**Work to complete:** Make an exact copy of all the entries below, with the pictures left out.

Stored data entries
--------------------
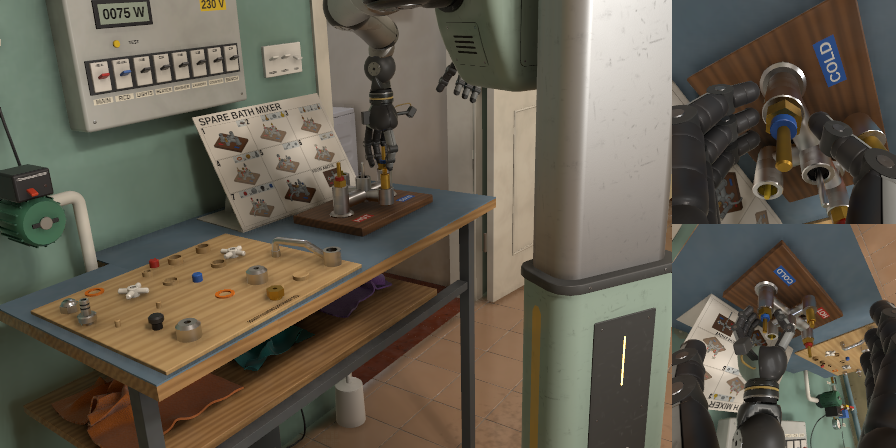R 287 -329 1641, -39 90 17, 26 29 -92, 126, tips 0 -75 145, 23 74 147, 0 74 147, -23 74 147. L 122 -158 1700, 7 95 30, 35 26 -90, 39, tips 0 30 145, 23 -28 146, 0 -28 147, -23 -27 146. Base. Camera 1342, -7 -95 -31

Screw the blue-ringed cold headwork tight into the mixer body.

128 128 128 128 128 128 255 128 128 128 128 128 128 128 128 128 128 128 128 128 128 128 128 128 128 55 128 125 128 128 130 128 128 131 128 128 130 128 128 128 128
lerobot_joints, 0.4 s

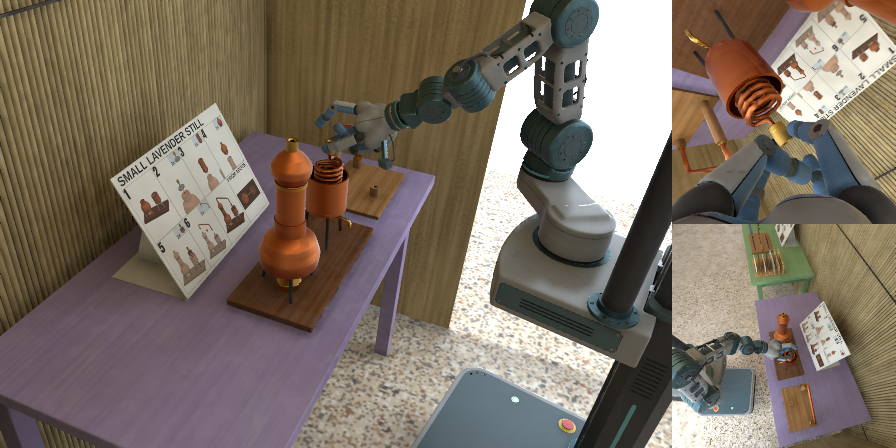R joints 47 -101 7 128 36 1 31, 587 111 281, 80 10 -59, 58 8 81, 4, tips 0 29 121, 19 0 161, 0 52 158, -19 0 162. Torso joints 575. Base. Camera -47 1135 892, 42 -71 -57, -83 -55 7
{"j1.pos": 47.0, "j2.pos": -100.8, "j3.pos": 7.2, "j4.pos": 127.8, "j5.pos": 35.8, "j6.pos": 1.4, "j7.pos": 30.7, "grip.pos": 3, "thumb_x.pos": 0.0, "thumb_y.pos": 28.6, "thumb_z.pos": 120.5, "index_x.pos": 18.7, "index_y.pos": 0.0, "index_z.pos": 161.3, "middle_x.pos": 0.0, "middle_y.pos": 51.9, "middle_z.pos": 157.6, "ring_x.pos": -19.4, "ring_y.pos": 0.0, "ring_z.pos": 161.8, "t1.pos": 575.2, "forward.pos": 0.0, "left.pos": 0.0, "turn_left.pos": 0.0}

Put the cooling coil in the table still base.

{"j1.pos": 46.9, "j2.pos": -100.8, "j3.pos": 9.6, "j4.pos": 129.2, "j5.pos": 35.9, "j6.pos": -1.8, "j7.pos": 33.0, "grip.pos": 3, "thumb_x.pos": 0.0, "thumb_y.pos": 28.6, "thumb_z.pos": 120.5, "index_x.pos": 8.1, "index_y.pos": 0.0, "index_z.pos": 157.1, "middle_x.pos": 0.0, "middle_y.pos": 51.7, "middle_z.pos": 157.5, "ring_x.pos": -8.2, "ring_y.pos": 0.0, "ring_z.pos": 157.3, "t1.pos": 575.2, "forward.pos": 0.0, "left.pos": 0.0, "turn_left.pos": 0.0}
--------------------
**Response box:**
R 287 -329 1641, -39 90 17, 26 29 -92, 126, tips 0 -75 145, 23 74 147, 0 74 147, -23 74 147. L 122 -158 1700, 7 95 30, 35 26 -90, 39, tips 0 30 145, 23 -28 146, 0 -28 147, -23 -27 146. Base. Camera 1342, -7 -95 -31

Screw the blue-ringed cold headwork tight into the mixer body.

128 128 128 128 128 128 255 128 128 128 128 128 128 128 128 128 128 128 128 128 128 128 128 128 128 55 128 125 128 128 130 128 128 131 128 128 130 128 128 128 128
lerobot_joints, 0.4 s

R joints 47 -101 7 128 36 1 31, 587 111 281, 80 10 -59, 58 8 81, 4, tips 0 29 121, 19 0 161, 0 52 158, -19 0 162. Torso joints 575. Base. Camera -47 1135 892, 42 -71 -57, -83 -55 7
{"j1.pos": 47.0, "j2.pos": -100.8, "j3.pos": 7.2, "j4.pos": 127.8, "j5.pos": 35.8, "j6.pos": 1.4, "j7.pos": 30.7, "grip.pos": 3, "thumb_x.pos": 0.0, "thumb_y.pos": 28.6, "thumb_z.pos": 120.5, "index_x.pos": 18.7, "index_y.pos": 0.0, "index_z.pos": 161.3, "middle_x.pos": 0.0, "middle_y.pos": 51.9, "middle_z.pos": 157.6, "ring_x.pos": -19.4, "ring_y.pos": 0.0, "ring_z.pos": 161.8, "t1.pos": 575.2, "forward.pos": 0.0, "left.pos": 0.0, "turn_left.pos": 0.0}

Put the cooling coil in the table still base.

{"j1.pos": 46.9, "j2.pos": -100.8, "j3.pos": 9.6, "j4.pos": 129.2, "j5.pos": 35.9, "j6.pos": -1.8, "j7.pos": 33.0, "grip.pos": 3, "thumb_x.pos": 0.0, "thumb_y.pos": 28.6, "thumb_z.pos": 120.5, "index_x.pos": 8.1, "index_y.pos": 0.0, "index_z.pos": 157.1, "middle_x.pos": 0.0, "middle_y.pos": 51.7, "middle_z.pos": 157.5, "ring_x.pos": -8.2, "ring_y.pos": 0.0, "ring_z.pos": 157.3, "t1.pos": 575.2, "forward.pos": 0.0, "left.pos": 0.0, "turn_left.pos": 0.0}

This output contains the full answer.